While you are checking out the show floor remember that embracing application-awareness on your perimeter is about more than just controlling the traffic. It all starts with figuring out what is really happening on your network.
Network-based Malware Detection gains momentum
Traditional endpoint AV doesn’t work. That public service message has been brought to you by your friend Captain Obvious. But even though blacklists and signatures don’t work anymore, there are certain indicators of malware that can be tracked. Unfortunately that requires you to actually execute the malware to see what it does. Basically it’s a sandbox. It’s not really efficient to put a sandbox on every endpoint (though the endpoint protection vendors will try), so this capability is moving to the perimeter.
Thus a hot category you’ll see at RSA is “network-based malware detection” gear. These devices sit on the perimeter and watch all the files passing through to figure out which of them look bad and then either alert or block. They also track command and control traffic on egress links to see which devices have already been compromised and trigger your incident response process. Of course these monitors aren’t a panacea for catching all malware entering your network, but you can stop the low hanging fruit before it makes its way onto your network.
There are two main approaches to NBMD, which are described ad nauseum in our recently published paper, so we won’t get into that here. But suffice it to say, we believe this technology is important and until it gets fully integrated into the perimeter security gateway, it’s a class of device you should be checking out while you are at the show.
Big security flexes its muscle
Another major theme related to network security we expect to see at the show is Big Security flexing its muscles. Given the need for highly specialized chips to do application-aware traffic inspection, and the need to see a ton of traffic to do this network-based malware detection and reputation analysis, network security is no longer really a place for start-ups (and no, Palo Alto is no longer a start-up, per se). You’ll hear the big vendors make that point over and over and over and over at the show. It’s viability FUD, pure and simple. But they’ll be flinging it everywhere like toddlers who just learned to remove their diapers.

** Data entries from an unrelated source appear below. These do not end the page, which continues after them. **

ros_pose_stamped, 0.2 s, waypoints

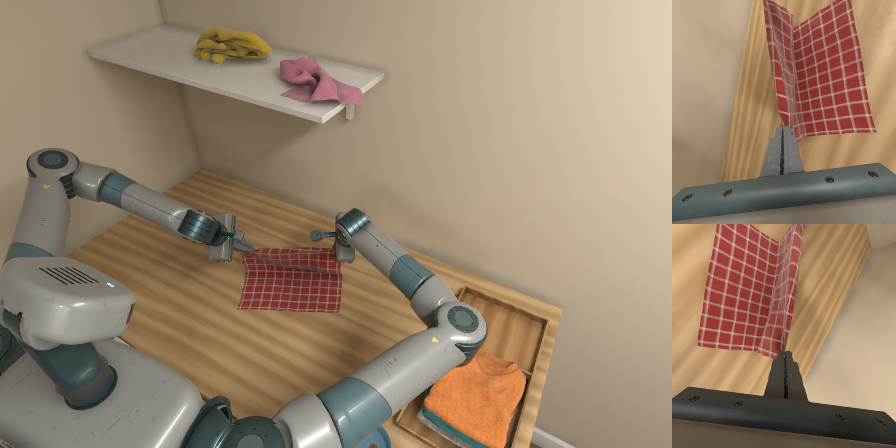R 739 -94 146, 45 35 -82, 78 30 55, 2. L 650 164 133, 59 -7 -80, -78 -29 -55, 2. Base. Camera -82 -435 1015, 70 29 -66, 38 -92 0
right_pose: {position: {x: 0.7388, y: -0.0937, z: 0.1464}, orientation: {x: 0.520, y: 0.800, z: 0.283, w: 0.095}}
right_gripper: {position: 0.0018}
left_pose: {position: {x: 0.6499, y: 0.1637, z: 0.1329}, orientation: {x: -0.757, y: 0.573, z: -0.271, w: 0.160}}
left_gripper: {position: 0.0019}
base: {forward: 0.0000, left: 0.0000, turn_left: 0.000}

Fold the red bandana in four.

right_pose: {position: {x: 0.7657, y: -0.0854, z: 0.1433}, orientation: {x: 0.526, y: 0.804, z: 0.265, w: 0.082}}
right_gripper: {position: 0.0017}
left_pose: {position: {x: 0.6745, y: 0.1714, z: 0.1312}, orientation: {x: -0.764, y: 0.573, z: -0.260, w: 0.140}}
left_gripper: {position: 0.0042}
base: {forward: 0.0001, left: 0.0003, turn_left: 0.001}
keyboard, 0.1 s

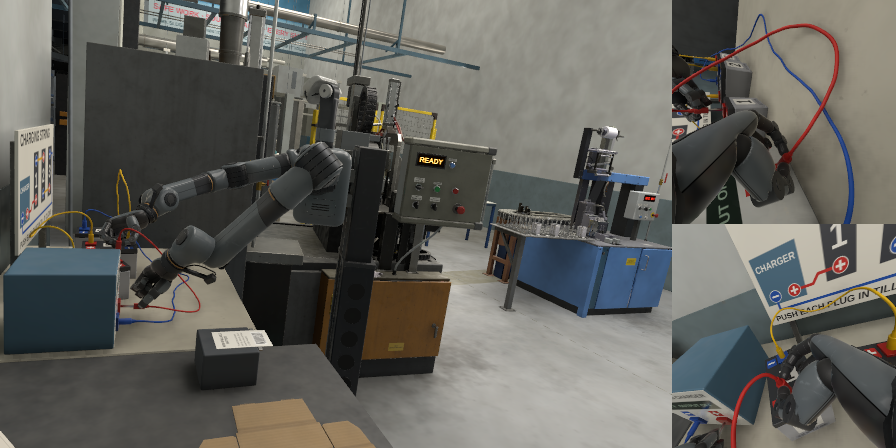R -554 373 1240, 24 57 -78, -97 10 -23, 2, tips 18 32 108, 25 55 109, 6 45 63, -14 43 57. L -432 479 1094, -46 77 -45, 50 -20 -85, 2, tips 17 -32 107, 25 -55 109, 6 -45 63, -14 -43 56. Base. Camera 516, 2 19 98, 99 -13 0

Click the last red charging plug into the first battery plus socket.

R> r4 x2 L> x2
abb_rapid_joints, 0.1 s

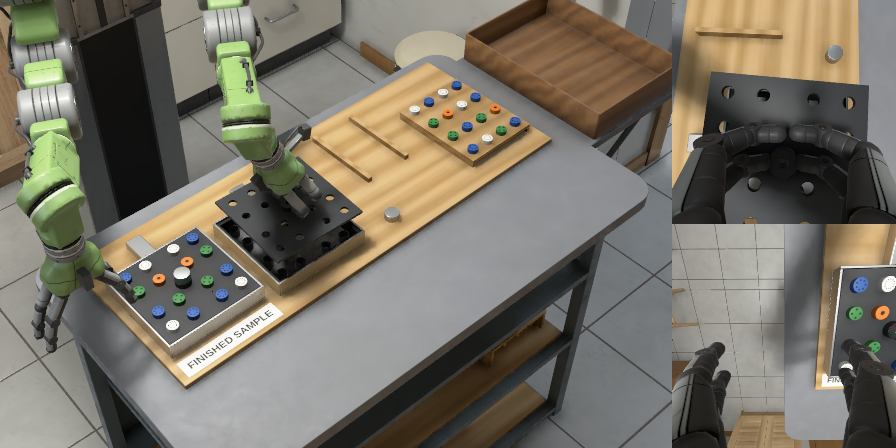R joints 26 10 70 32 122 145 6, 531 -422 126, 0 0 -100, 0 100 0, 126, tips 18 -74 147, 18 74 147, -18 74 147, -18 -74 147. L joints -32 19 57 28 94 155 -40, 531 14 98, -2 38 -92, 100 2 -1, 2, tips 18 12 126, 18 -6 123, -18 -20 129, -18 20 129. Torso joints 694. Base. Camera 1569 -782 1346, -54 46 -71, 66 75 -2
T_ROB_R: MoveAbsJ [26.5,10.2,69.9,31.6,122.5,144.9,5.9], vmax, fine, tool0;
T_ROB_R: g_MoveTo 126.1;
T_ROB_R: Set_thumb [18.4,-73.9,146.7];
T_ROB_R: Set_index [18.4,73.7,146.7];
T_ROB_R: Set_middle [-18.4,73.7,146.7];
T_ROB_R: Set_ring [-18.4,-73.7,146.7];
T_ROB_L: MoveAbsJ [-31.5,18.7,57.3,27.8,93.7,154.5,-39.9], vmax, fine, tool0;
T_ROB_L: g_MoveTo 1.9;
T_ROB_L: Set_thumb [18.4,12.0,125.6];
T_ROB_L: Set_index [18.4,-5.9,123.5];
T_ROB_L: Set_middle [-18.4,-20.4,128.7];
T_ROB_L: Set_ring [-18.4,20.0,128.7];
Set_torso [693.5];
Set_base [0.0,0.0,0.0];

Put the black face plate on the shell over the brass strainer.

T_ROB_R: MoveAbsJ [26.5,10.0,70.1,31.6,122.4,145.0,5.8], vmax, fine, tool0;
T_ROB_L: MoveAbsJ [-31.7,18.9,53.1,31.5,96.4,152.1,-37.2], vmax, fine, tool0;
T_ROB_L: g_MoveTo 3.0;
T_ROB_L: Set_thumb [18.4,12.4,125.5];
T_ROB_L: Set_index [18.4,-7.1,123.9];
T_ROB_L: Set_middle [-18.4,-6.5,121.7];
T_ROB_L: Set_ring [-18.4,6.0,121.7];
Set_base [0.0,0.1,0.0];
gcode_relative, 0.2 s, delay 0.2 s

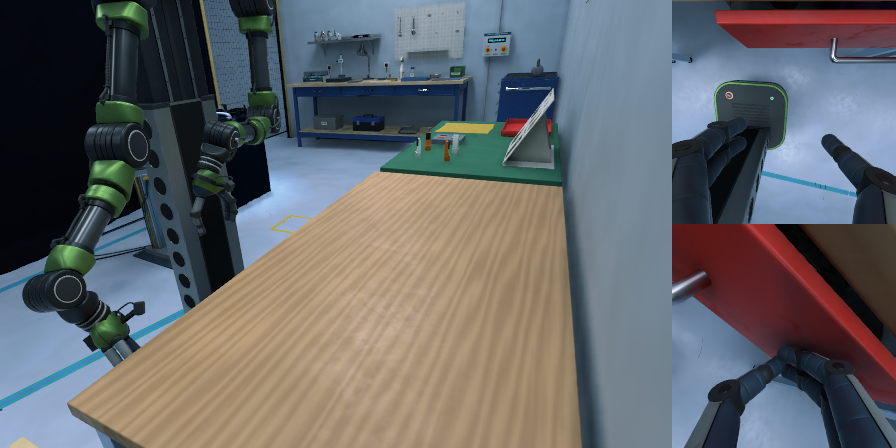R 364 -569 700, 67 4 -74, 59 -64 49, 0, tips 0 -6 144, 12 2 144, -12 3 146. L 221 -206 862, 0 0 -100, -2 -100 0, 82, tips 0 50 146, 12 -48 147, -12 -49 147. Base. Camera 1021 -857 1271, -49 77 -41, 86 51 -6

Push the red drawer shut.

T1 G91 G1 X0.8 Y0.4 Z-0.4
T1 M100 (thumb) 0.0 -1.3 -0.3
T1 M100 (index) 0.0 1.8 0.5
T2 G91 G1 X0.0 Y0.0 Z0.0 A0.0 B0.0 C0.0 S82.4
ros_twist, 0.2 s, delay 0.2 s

Consolidation has resulted in only a few players that truly focus only on network security, and most are smaller companies waiting to be acquired by big security players. But this is the natural order of things. That doesn’t mean we won’t see innovation and more start-ups doing very cool things to address issues with the big vendors, who don’t excel at innovation. We will, but this year we think the focus from the big vendors is going to be on how they can meet all your network security needs.